Is it possible to know what is the maximum lenght, or if there is a way around this issue?
This is running with api1.opencalais.com using the latest release of the Drupal module.
Patchak
Trackback URL for this post:
http://www.opencalais.com/trackback/20963

Unfortunately, breaking the document into smaller chunks isn't going to cut it. OpenCalais returns the occurrence positions of extracted entities, and relevance ranking for entities, both of which only pertain to the uploaded document -- which in this case is just a chunk of something larger. It would be possible, albeit unwieldy, to offset all the occurrence positions by the proper amount. The relevances are the bigger problem, as none of them make sense in relation to the document as a whole.
Any workarounds?
Hey there, thanks for this! It's great! We'll tell you how it goes soon, we should launch our site really soon , and it's going to be huge ;)
Patchak
Not sure how you use the api1.opencalais.com and how you use Semanticproxy. Semanticproxy uses the Open Calais api.opencalais.com (which is the same as api1.opencalais.com) directly - all you need is to provide in Semanticproxy is the web link of the news article plus Calais API key (and specify the output format - RDF, JSON or HTML).
Anyway, I will check the length issue in more deapth and update.
Thanks,
Ofer
Hi,
We have increased the size of HTML document Semanticproxy can process. The limit still stays 100KB for the actual meanigful part of the HTML page.
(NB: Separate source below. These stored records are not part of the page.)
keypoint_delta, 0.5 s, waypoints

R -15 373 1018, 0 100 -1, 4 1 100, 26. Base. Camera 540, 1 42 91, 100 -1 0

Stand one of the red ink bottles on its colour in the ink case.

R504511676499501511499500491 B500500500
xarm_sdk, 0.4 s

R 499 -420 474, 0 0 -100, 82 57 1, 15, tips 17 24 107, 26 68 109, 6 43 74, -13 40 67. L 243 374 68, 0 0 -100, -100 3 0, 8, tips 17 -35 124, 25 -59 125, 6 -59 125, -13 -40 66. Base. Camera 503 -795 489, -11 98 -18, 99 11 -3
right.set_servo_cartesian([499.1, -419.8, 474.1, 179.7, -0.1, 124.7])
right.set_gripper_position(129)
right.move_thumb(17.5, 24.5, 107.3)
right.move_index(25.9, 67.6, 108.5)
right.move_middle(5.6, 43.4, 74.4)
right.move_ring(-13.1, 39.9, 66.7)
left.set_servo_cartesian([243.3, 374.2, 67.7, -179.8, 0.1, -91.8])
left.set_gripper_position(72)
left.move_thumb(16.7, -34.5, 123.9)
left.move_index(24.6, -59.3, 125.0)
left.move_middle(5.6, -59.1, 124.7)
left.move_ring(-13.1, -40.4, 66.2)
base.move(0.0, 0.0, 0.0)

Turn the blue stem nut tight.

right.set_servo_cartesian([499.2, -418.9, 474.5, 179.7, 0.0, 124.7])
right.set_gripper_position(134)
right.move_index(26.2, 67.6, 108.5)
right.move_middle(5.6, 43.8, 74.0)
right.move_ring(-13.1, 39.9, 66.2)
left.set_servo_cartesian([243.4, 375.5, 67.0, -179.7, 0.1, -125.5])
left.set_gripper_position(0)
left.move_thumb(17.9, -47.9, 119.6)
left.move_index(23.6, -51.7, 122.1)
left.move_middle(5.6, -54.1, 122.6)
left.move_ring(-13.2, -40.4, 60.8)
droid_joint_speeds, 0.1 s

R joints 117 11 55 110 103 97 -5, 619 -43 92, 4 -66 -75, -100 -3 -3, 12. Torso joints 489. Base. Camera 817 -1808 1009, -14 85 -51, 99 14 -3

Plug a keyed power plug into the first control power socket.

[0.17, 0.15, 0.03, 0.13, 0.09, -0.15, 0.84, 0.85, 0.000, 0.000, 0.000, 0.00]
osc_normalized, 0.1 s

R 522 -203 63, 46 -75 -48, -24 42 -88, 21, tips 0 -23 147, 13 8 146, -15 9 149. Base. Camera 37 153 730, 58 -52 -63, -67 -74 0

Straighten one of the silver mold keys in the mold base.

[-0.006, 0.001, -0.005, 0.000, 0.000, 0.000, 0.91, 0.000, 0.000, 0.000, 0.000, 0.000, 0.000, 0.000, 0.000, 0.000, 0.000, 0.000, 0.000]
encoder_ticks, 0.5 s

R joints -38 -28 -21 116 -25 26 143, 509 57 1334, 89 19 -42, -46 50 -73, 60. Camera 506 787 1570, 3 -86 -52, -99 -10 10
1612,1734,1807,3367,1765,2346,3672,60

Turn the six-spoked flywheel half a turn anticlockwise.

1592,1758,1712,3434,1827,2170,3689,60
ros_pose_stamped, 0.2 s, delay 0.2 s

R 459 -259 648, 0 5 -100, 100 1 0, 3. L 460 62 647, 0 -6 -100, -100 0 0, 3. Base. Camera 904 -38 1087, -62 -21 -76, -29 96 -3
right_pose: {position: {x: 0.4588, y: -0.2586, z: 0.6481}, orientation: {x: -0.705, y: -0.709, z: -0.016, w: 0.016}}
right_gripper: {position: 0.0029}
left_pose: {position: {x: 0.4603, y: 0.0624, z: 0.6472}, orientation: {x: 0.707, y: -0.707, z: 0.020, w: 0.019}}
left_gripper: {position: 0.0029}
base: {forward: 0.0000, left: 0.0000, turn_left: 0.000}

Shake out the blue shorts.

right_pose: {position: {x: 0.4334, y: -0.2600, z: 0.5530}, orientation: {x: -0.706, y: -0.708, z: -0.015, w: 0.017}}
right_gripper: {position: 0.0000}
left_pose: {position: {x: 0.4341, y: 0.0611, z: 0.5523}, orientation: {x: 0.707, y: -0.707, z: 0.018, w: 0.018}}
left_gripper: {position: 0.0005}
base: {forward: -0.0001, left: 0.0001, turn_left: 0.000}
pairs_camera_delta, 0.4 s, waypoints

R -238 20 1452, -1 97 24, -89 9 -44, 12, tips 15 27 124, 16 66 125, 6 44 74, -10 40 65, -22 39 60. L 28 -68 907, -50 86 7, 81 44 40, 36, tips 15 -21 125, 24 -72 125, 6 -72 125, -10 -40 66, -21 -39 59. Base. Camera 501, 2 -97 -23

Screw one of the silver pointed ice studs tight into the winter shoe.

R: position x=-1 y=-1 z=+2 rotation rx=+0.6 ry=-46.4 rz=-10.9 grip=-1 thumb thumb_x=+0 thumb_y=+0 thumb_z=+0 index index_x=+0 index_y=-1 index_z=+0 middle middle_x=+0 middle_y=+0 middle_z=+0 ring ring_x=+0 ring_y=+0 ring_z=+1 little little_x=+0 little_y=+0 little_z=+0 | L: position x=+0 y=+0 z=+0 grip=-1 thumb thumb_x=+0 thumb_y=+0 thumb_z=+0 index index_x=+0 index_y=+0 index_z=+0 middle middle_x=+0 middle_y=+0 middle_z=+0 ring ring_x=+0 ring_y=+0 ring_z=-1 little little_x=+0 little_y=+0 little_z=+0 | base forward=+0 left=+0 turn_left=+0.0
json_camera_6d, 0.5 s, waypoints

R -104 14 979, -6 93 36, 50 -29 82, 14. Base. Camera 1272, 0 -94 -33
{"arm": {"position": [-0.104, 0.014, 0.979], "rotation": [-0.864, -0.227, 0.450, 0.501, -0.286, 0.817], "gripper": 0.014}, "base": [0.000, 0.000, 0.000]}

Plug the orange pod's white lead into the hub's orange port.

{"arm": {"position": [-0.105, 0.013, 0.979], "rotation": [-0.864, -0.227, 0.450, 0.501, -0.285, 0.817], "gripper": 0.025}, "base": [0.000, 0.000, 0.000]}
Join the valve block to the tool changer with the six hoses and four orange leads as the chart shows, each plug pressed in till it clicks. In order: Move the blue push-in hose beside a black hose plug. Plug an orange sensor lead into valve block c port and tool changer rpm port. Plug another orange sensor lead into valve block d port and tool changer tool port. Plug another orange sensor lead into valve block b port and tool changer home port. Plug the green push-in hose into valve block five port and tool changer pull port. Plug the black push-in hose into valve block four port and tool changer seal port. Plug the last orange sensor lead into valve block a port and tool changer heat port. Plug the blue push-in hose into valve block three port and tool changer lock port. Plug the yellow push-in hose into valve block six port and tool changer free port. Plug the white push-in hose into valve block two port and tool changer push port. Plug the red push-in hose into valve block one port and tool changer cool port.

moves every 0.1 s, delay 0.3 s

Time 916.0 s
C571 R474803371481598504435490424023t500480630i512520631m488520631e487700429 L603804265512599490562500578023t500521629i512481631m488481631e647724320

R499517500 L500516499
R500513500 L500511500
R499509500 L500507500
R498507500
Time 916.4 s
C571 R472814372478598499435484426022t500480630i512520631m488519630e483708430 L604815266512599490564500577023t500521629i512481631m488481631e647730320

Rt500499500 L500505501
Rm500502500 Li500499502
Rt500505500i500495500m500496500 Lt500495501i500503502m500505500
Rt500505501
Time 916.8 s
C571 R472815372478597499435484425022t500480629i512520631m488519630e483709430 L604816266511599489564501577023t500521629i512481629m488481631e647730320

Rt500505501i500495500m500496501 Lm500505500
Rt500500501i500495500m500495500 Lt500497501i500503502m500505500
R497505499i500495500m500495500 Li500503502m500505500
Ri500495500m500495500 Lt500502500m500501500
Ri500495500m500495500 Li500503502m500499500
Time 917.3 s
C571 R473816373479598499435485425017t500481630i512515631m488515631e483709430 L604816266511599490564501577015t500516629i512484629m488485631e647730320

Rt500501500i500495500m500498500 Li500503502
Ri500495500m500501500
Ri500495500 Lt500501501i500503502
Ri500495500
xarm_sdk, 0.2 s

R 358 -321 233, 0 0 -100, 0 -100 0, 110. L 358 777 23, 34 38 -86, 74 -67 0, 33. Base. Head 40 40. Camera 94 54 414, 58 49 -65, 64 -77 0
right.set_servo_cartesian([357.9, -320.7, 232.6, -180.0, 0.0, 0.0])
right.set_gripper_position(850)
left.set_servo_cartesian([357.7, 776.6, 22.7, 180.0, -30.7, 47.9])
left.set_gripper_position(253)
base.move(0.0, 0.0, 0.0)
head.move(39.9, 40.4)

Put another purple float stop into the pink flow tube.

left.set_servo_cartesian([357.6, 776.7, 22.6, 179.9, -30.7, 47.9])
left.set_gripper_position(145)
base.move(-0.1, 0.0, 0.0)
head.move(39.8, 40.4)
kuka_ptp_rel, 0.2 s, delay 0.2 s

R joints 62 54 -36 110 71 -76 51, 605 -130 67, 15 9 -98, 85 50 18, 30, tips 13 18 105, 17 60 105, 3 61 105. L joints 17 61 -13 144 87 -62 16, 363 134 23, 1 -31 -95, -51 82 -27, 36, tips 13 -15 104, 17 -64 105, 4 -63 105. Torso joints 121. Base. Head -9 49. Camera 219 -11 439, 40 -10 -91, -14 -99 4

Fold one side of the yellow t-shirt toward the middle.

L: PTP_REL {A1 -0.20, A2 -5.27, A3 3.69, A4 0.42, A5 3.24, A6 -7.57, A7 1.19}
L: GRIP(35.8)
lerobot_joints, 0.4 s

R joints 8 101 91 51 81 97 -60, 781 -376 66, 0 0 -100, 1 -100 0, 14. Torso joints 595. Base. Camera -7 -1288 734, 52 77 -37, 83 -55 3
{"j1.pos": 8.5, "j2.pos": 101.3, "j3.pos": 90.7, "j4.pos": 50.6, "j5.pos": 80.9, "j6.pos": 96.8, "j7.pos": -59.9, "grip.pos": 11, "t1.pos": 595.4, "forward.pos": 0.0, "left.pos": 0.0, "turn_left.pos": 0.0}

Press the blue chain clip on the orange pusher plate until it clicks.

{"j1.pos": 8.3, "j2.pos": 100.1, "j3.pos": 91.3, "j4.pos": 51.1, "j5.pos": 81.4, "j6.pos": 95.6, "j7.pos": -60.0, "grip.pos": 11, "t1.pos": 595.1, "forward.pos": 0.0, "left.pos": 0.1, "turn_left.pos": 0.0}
I.e. - the main article of this HTML page (after extracting all HTML sections that are not related to the main article/content) must be smaller than 100KB.
Let us know if this works for you.
Ofer
I want to submit close to a megabyte worth of data, how can I do this for a single document?
Hi,
The best way to get this done is break your document into smaller chunks (somewhere in the 25-40 kb range), submit the smaller docs individually and merge the returned results.
Please note that you will have to use the Open Calais API for this and cannot use Semantic Proxy.
sumit